The questionnaire we used in the present study is very easy to be applied and has shown satisfactory results in another Caucasian population with strong correlation with serum 25OHD levels (Spearman’s rho = 0.59) [17]. On the other hand, there was no significant association between TSES and serum 25OHD levels in a Canadian cohort [20]. Mean TSES in our sample (14.9) are low and could underscore a current trend of an indoor lifestyle. On the other hand, the moderate to low sun exposure measured by the questionnaire is not in agreement with the evidence about sun exposure in Brazil. Due to our tropical and subtropical climate, geographic characteristics and a culturally low frequency of photo protection, Brazilians are among the populations with the highest annual sun exposure [13]. The lack of association in our study and in the Canadian cohort [20] between sun exposure measured by the questionnaire and serum 25OHD concentration may, at least in part, reflect the poor accuracy of the questionnaire to measure sun exposure. Based on subjects’ recall of sun exposure in the previous week, the questionnaire may lack internal validity. The high level of atmospheric pollution in the greater São Paulo area [21] might have affected our current results since it reduces the ability of UVB radiation to induce vitamin D synthesis [22]. As expected, mean sun exposure was higher among young people as opposed to the elderly and also in the summer as compared to the winter.

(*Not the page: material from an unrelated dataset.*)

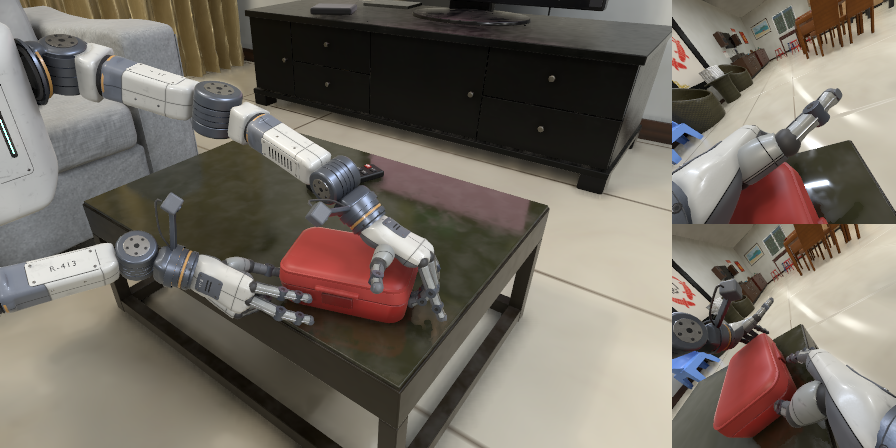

It could sound unrealistic to hypothesize that a sun exposure questionnaire would give us an insight into the circulating 25OHD concentrations. Multiple reasons would certainly work against that hypothesis including time of day of exposure, season, skin phototype and area of sun exposure, use of sunscreen and other barrier factors. The study tried to take that into account and only recruited Caucasian individuals with light phototypes (I to III). Skin area of exposure was also calculated. The fact that sun exposure was recorded from 9 AM up to 4 PM can have a dramatic effect on the cutaneous synthesis of vitamin D: very early (between 9 and 10 AM) and late hours (3 to 4 PM) certainly are associated with significantly less vitamin D synthesis when compared to peak hours from 11 AM to 1 PM. Unfortunately the questionnaire used does not consider those observations and that might have had an effect on our results.

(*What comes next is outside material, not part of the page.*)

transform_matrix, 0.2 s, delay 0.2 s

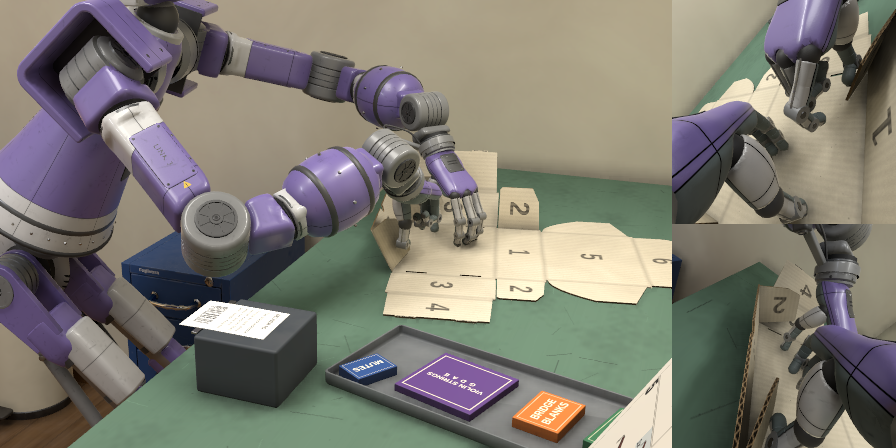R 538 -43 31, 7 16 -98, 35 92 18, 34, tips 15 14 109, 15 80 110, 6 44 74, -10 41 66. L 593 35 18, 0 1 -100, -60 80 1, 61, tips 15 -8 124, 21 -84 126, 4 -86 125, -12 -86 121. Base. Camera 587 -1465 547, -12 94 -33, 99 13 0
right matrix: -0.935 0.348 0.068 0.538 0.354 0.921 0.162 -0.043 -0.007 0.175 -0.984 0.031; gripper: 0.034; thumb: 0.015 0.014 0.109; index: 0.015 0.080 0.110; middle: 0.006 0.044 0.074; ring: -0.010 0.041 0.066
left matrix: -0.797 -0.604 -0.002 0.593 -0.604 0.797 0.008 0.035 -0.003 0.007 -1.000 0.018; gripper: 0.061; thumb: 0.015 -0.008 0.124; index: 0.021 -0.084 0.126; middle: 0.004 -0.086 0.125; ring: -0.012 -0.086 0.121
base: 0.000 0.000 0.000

It has been now well established that obesity can contribute to hypovitaminosis D. Significant inverse correlation between BMI and serum 25OHD concentration seen in our sample has been described [15, 23, 24]. It is estimated that for every 10% increase in BMI there will be a 4.2% decrease in serum 25OHD concentration [23]. About 57% of our participants had BMI above 25 kg/m2 and 14% above 30 kg/m2.

Important limitations of the present study need to be pointed out. As other variables such as photo protection methods other than sunscreen, diet and physical activity were not considered, it could be inferred that such information could have also affected the relationship between the questionnaire variables and serum 25OHD concentration. More complex questionnaires including a number of other variables might have improved performance to identify individual at risk of vitamin D deficiency [25]. The questionnaire was tested in healthy Caucasian subjects with no clear recommendation for screening for vitamin D deficiency. Even though the prevalence of vitamin D deficiency in the study population was significantly high, using the questionnaire in patients with osteoporosis or at a higher risk for vitamin D deficiency might lead to different results. The cross sectional nature of the study design precludes us from establishing a cause effect relationship between the variables in analysis. Continuous follow-up of the same individuals at two seasons could reduce the differences depending on the individual characteristics, minimizing the variability of the data.

Conclusion

In conclusion, in spite of being simple to use, the studied sun exposure questionnaire has very low accuracy to estimate serum 25OHD concentration. The questionnaire does not allow discriminating between vitamin D sufficient and deficient individuals in a tropical area. There remains the need of reliable tools to better indicate 25OHD testing and reduce costs of diagnosis and management of vitamin D deficiency.